Publication year - 2010
Publication title -
steel research international
Language(s) - English
Resource type - Journals
SCImago Journal Rank - 0.603
H-Index - 49
eISSN - 1869-344X
pISSN - 1611-3683
DOI - 10.1002/srin.201000144
Subject(s) - syngas , magnetite , direct reduced iron , hematite , pellets , wüstite , coal , carbon monoxide , iron ore , chemical looping combustion , natural gas , hydrogen , tonne , methane , water gas shift reaction , reduction (mathematics) , iron oxide , chemistry , waste management , materials science , fluidized bed , metallurgy , engineering , catalysis , composite material , biochemistry , organic chemistry , geometry , mathematics
The concept of DRI is understood as reduction of iron ore (oxide) without the occurrence of a liquid phase, and where the means of reduction is either coal or natural gas. This method for making iron has existed since the Iron Age, but had its renaissance in the 1960s. Today's DRI production is of a magnitude of 60 million metric tons a year, and is rapidly growing. The MIDREX® and HyL® processes are based on reduction in a packed bed (shaft furnace), something that requires the ore to be pelletized. The reduction of fine grain ore directly, typically fluidized beds with multiple reactors in series like in the FINMET® process, constitutes another process family.
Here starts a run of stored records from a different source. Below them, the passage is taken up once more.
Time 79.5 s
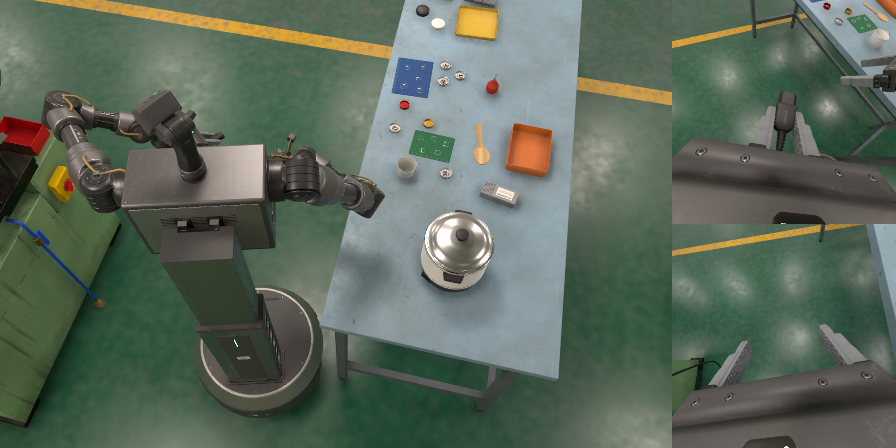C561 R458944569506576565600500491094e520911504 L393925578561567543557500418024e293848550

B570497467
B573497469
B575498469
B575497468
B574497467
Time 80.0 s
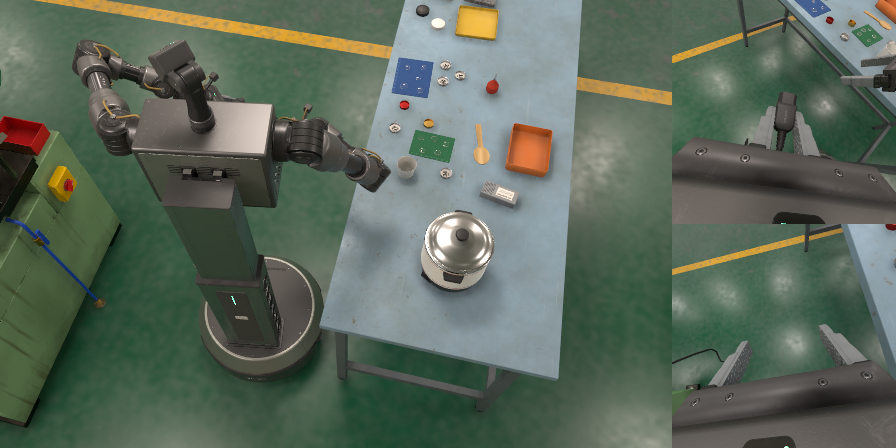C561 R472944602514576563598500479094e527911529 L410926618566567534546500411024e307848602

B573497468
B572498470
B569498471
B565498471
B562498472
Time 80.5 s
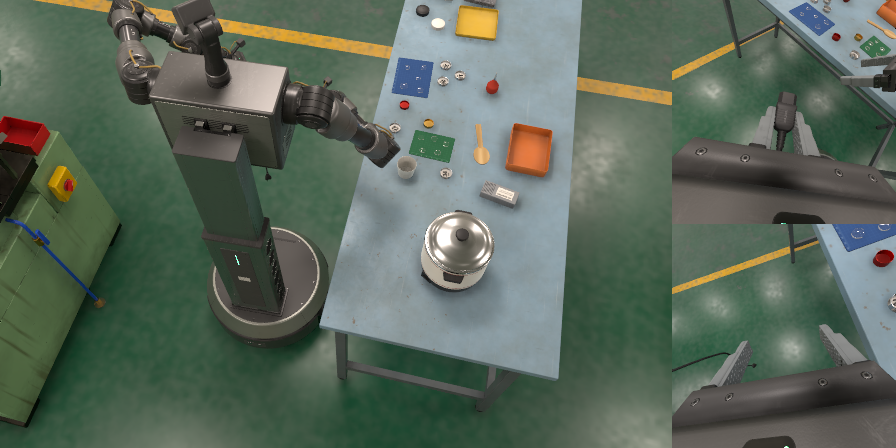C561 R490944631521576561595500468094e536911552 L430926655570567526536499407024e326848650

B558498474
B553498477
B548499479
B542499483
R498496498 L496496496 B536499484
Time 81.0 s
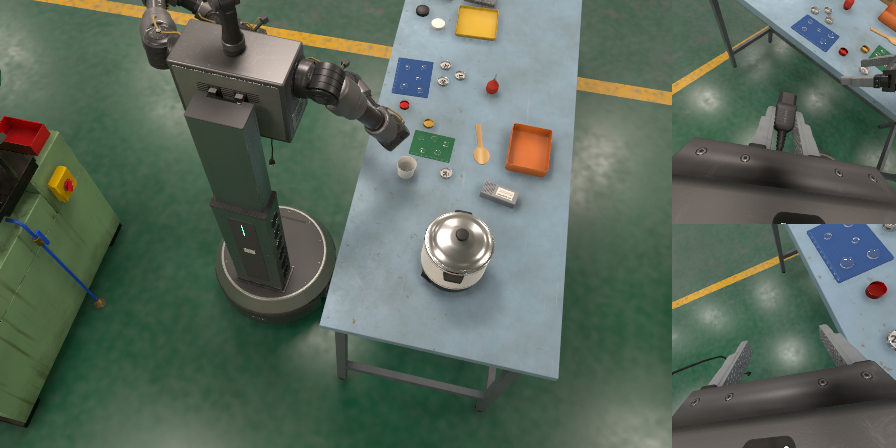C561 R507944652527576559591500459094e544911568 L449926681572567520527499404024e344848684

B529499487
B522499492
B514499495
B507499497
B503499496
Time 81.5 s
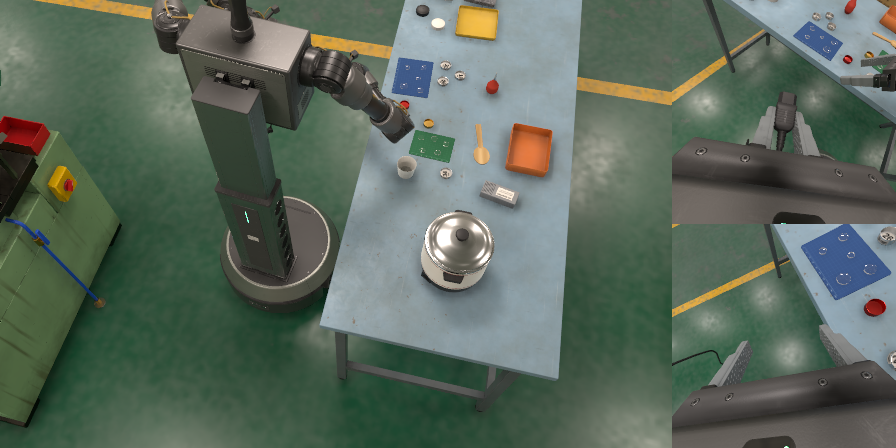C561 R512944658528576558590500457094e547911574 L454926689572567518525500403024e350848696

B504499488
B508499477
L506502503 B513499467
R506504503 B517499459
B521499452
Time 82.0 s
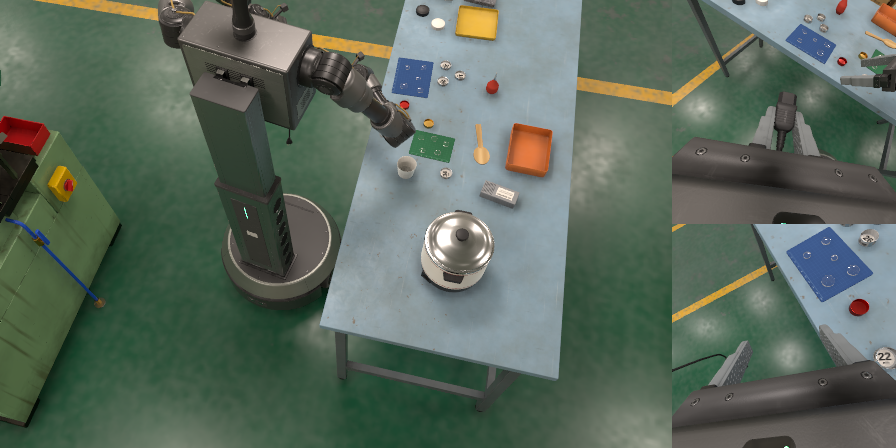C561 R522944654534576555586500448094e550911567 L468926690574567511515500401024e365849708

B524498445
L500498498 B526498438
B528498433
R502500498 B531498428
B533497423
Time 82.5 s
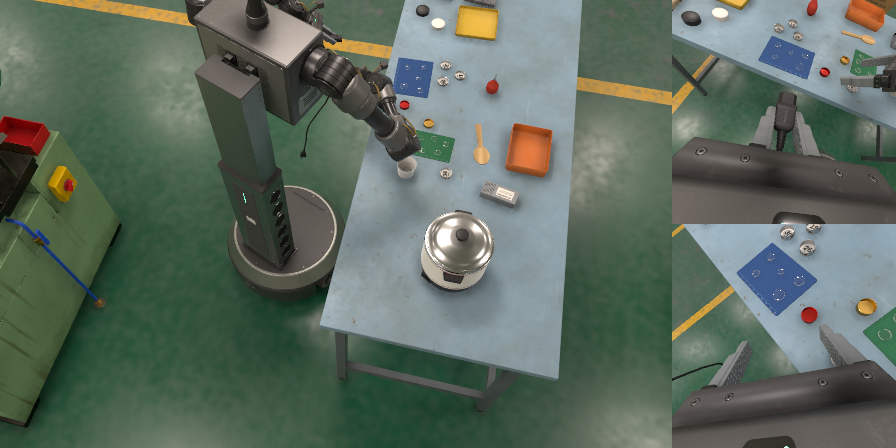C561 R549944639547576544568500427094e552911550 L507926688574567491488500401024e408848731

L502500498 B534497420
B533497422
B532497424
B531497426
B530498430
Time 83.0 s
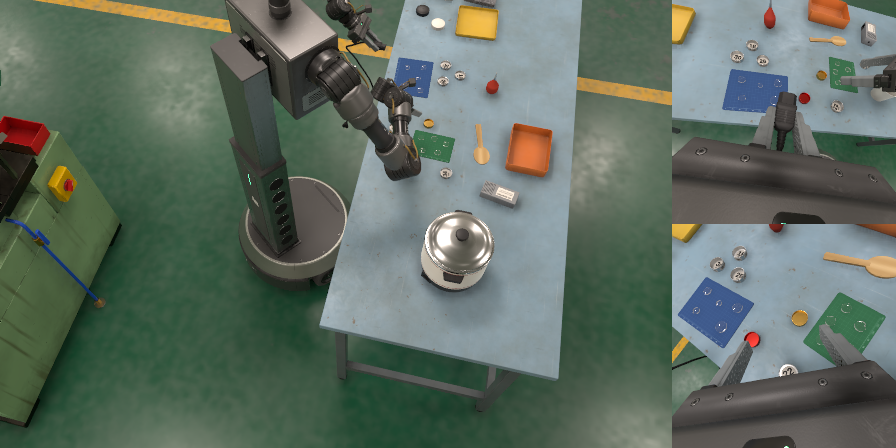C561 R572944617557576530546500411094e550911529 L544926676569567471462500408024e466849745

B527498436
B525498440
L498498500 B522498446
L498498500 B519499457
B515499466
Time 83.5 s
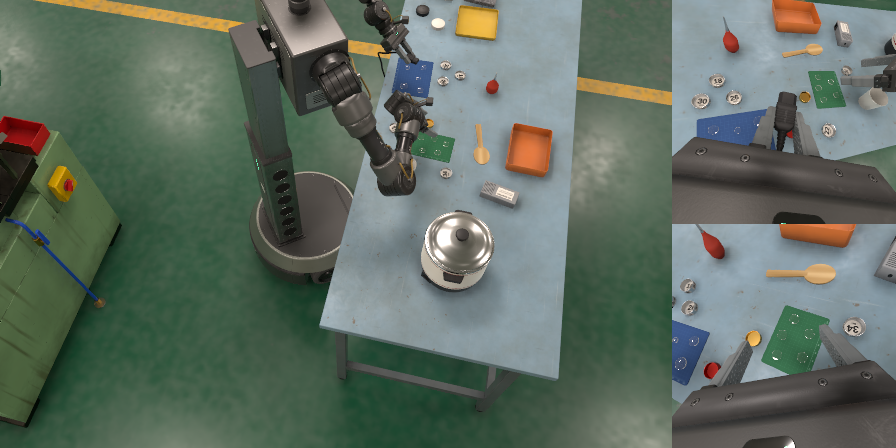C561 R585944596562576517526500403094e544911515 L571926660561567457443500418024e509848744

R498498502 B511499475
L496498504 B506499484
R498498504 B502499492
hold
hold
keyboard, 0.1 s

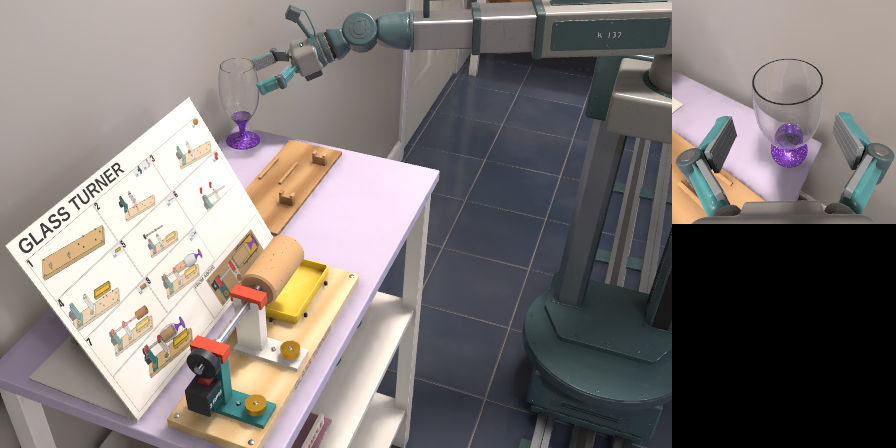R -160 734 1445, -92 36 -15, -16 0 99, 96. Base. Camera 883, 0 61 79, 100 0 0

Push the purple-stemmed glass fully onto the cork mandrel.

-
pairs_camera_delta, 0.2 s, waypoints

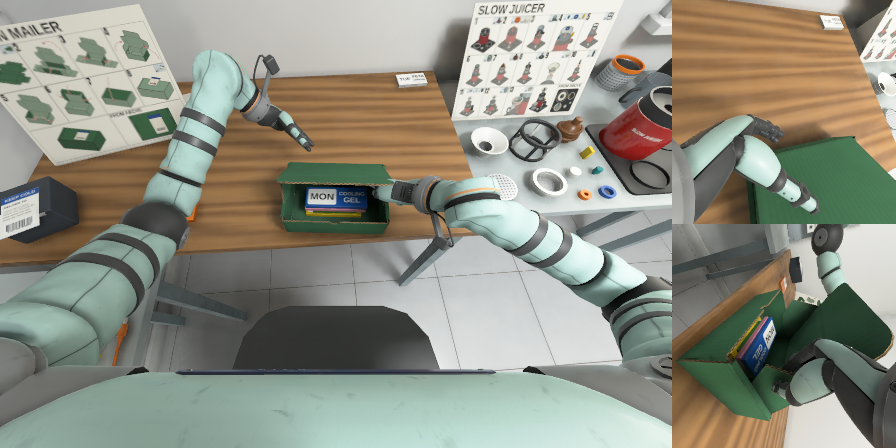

In both cases the gas doing the reduction‐work will be a synthesis‐gas (SynGas/SG), but with variations in the H 2 /CO‐ratio from process to process. Use of the top‐gas from the reduction as an oxygen source in the SynGas generation is common. Mathematical modelling is considered essential for development and optimization of such processes. Reduction of single pellets can be described using various models, e.g. the well known Shrinking Core Model (SCM). The classical SCM needs to be modified both with respect to the solids to include the intermediate products magnetite and wüstite that exist between hematite and metallic iron, but also with respect to the gas to handle two different reactants; hydrogen and carbon monoxide, and should also include the possible internal gas reactions like the water gas shift reaction (WGSR). The use of oxygen potentials can replace gas compositions in modelling of such systems. In this paper a model for the reduction of a single iron ore pellet is described; and further a description is given of how such a model is incorporated into a full process model as well as experimental methods of how to determine model parameters.